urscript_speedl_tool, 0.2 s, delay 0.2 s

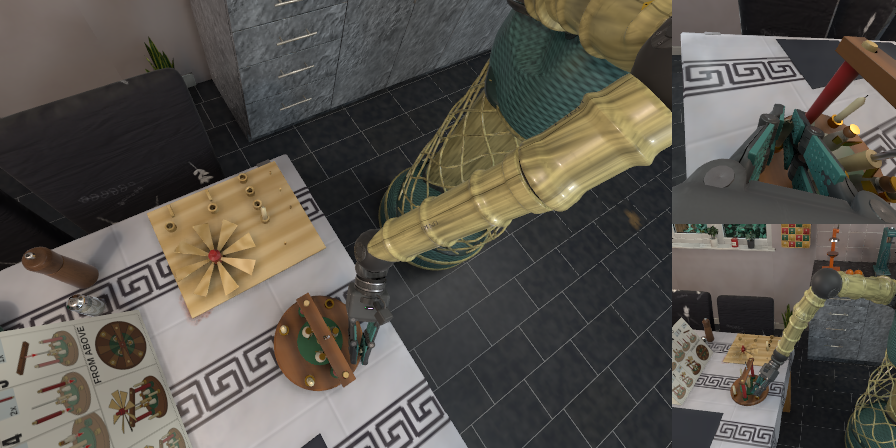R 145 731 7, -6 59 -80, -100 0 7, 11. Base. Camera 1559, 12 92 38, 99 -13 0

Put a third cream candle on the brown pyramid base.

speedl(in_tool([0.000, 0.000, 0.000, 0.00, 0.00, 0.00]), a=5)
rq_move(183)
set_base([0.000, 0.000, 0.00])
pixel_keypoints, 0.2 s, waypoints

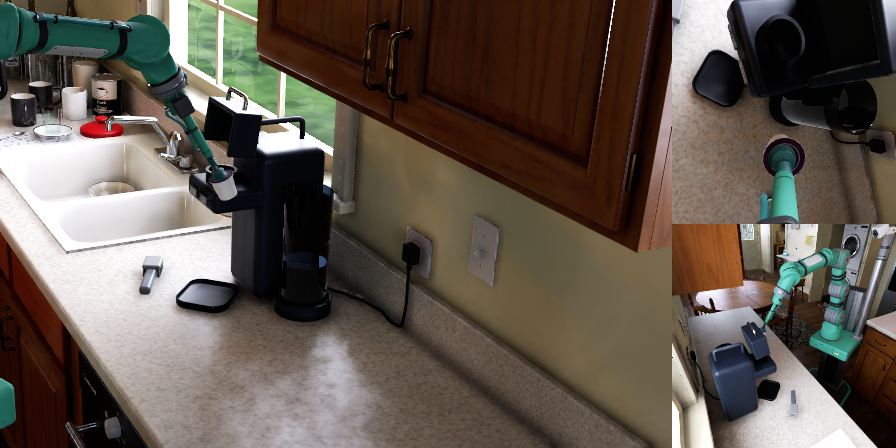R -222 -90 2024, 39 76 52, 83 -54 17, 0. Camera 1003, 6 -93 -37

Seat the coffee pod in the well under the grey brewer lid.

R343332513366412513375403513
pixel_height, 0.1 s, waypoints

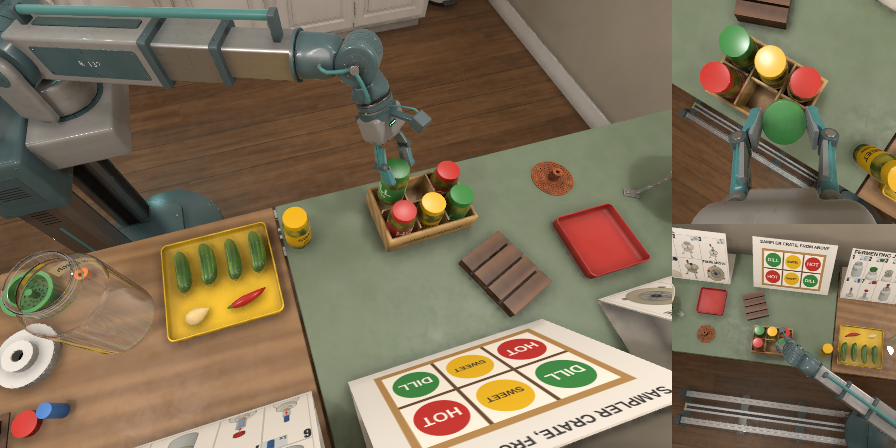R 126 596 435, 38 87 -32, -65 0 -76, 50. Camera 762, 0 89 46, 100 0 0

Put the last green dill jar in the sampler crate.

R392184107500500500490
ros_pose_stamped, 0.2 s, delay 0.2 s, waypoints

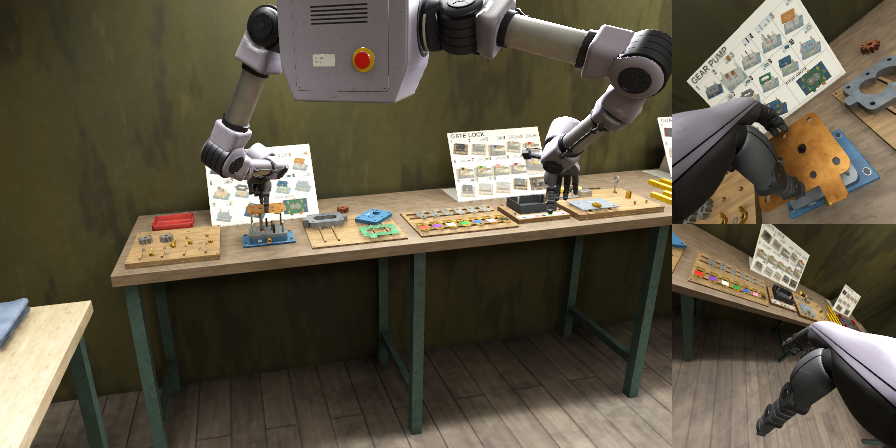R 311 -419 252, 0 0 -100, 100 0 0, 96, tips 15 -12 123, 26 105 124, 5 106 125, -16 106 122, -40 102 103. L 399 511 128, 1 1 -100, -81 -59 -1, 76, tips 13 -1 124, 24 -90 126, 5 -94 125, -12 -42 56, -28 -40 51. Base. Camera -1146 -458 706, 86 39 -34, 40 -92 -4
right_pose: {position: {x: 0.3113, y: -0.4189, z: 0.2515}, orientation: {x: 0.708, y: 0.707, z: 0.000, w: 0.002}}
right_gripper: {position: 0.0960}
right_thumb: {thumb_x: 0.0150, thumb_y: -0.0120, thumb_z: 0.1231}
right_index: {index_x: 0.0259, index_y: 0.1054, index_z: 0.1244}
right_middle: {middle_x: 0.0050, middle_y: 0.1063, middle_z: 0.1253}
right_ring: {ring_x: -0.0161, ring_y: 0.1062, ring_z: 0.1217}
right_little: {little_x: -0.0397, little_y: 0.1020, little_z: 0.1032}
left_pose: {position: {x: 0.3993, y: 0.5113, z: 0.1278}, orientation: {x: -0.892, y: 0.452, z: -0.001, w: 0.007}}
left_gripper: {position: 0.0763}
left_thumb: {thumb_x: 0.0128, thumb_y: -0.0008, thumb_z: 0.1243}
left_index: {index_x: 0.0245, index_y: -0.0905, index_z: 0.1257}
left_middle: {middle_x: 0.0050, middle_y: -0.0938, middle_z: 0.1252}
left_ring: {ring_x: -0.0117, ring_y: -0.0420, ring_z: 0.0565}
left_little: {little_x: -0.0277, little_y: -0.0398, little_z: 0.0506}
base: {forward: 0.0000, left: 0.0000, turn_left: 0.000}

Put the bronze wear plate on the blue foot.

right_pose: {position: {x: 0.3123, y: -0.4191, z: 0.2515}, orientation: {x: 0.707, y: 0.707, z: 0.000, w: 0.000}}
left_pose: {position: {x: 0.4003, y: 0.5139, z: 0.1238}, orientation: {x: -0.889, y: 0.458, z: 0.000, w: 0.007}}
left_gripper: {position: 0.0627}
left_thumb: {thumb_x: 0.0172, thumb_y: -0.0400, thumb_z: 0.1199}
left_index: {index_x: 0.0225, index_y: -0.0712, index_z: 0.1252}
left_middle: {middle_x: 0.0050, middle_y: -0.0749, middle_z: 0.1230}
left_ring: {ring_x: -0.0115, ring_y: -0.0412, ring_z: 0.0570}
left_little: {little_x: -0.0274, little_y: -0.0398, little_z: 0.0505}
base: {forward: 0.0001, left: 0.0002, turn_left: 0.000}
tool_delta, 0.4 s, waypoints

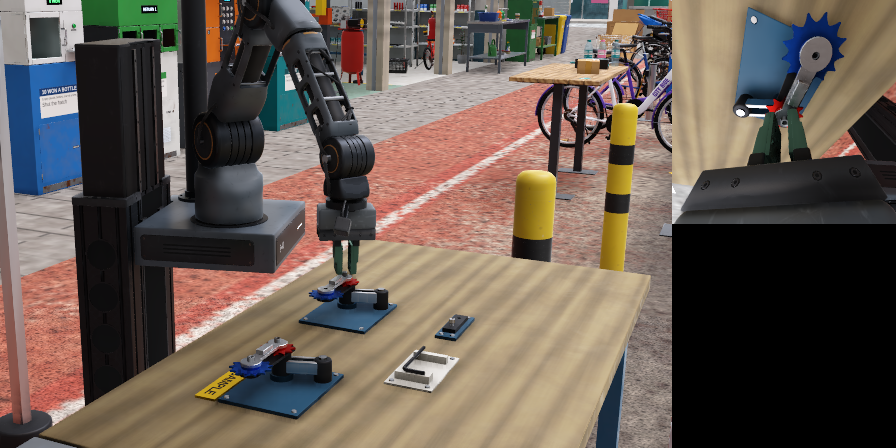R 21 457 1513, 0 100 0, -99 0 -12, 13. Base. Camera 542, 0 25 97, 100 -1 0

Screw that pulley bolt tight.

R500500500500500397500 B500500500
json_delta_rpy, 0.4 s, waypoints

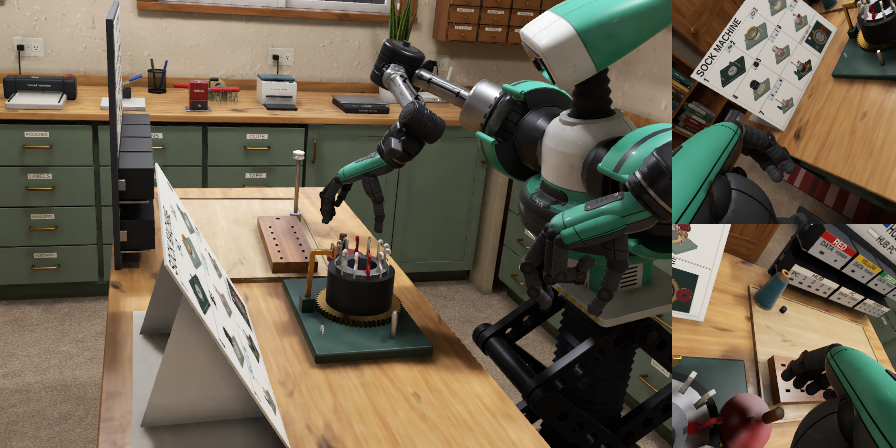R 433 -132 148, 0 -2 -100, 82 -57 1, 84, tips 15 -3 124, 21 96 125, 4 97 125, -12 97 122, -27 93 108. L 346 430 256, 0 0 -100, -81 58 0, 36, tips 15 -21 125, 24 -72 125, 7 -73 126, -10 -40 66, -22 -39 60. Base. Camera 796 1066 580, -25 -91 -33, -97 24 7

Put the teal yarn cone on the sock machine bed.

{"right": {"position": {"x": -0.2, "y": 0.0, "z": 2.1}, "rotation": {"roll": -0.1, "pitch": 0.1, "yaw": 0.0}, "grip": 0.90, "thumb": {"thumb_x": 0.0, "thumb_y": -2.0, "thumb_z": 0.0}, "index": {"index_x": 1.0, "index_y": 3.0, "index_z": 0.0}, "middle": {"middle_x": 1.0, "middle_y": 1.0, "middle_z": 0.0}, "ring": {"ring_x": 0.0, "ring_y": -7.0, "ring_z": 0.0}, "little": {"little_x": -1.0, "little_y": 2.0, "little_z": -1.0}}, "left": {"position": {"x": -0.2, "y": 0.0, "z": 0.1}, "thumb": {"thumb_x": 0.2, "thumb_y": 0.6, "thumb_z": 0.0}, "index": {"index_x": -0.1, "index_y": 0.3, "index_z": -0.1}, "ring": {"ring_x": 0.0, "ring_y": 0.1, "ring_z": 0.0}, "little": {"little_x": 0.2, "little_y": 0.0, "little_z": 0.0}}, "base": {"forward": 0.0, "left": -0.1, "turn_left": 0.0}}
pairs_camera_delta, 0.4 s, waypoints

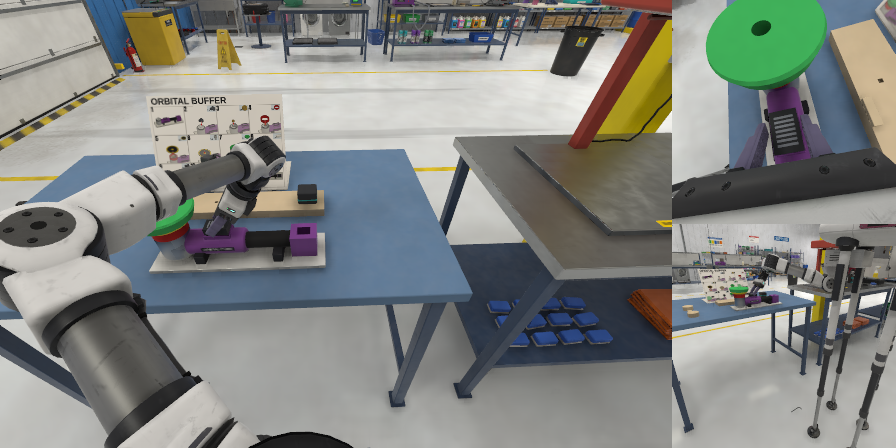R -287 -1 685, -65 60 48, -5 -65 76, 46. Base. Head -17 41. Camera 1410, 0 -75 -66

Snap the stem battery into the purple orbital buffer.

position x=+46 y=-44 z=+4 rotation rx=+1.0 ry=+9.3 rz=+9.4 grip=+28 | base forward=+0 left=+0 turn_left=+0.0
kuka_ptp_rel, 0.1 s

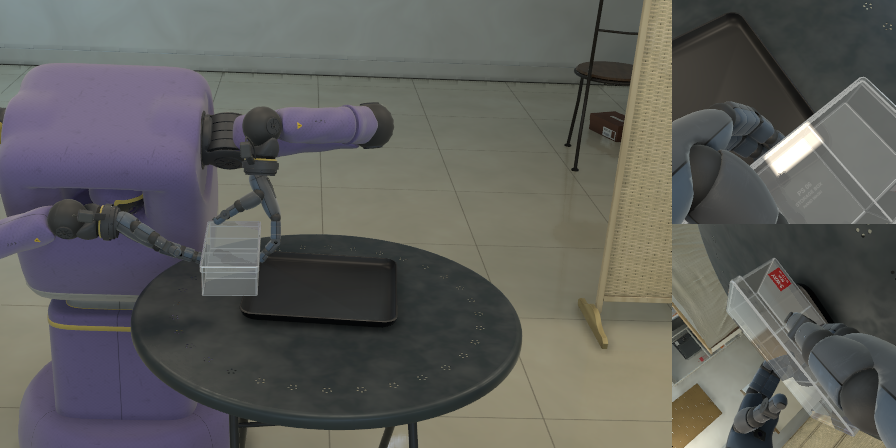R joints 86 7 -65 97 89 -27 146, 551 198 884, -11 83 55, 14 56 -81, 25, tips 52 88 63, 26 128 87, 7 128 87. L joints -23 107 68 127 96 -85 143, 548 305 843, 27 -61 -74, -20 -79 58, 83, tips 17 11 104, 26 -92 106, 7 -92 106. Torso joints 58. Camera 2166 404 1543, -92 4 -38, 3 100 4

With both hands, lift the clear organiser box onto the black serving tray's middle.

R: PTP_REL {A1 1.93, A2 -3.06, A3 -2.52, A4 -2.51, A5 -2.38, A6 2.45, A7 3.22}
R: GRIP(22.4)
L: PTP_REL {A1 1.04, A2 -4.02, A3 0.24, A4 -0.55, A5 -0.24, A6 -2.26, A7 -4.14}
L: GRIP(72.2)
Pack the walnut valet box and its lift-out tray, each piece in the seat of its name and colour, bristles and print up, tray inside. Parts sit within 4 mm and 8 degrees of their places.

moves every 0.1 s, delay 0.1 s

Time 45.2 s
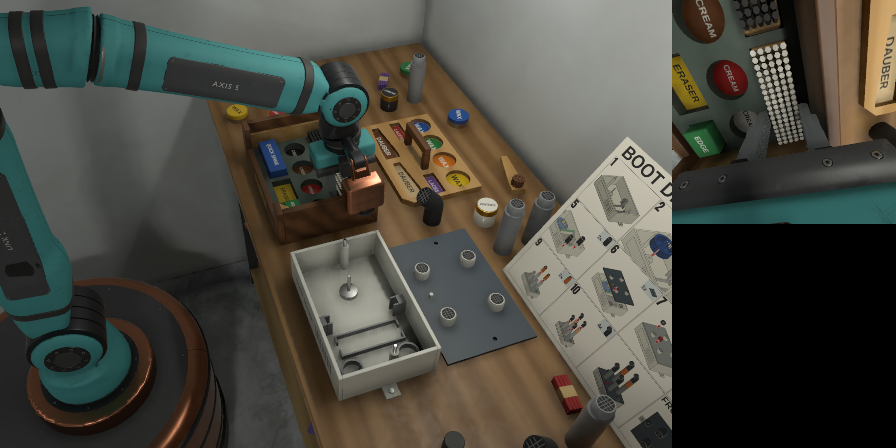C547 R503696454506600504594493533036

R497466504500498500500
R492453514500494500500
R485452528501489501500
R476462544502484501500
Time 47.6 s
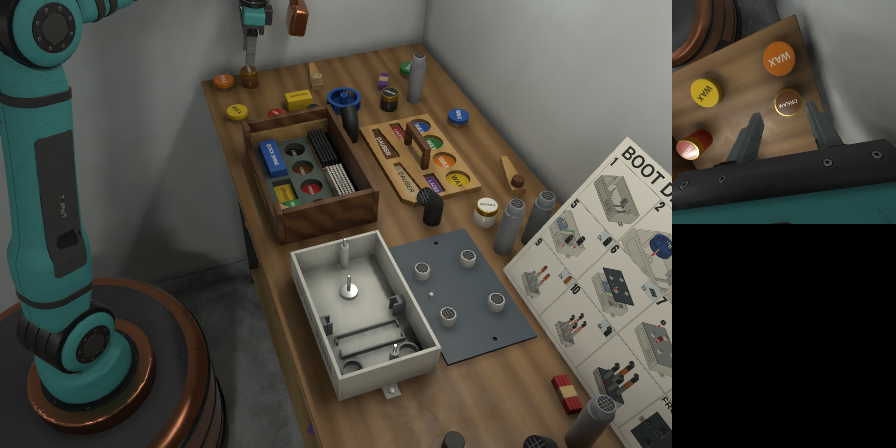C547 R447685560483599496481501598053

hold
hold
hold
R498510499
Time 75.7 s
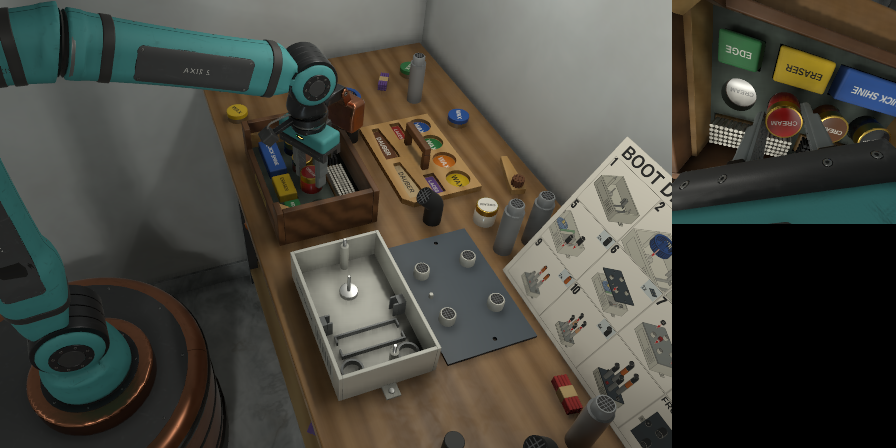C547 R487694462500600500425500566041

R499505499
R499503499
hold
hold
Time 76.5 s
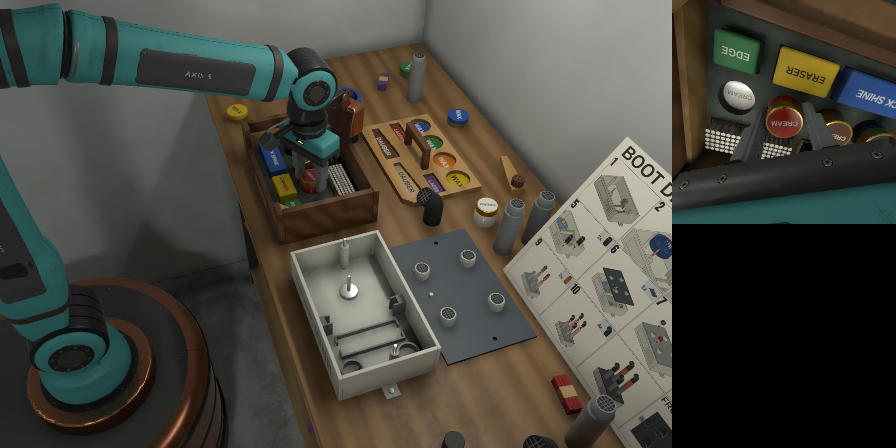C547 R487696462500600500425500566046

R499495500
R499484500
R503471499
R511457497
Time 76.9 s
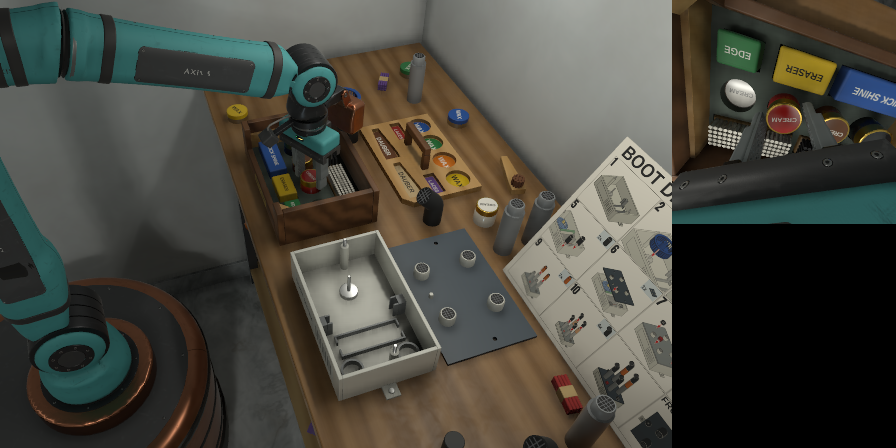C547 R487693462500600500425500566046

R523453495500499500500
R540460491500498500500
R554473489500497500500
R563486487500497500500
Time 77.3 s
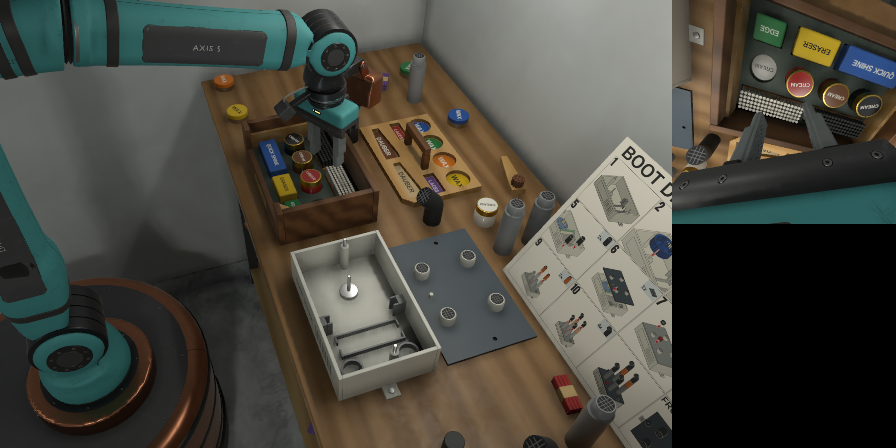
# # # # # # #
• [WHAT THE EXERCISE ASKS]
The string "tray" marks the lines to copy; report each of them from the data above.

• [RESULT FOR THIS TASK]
With both hands, lift the clear organiser box onto the black serving tray's middle.
Pack the walnut valet box and its lift-out tray, each piece in the seat of its name and colour, bristles and print up, tray inside. Parts sit within 4 mm and 8 degrees of their places.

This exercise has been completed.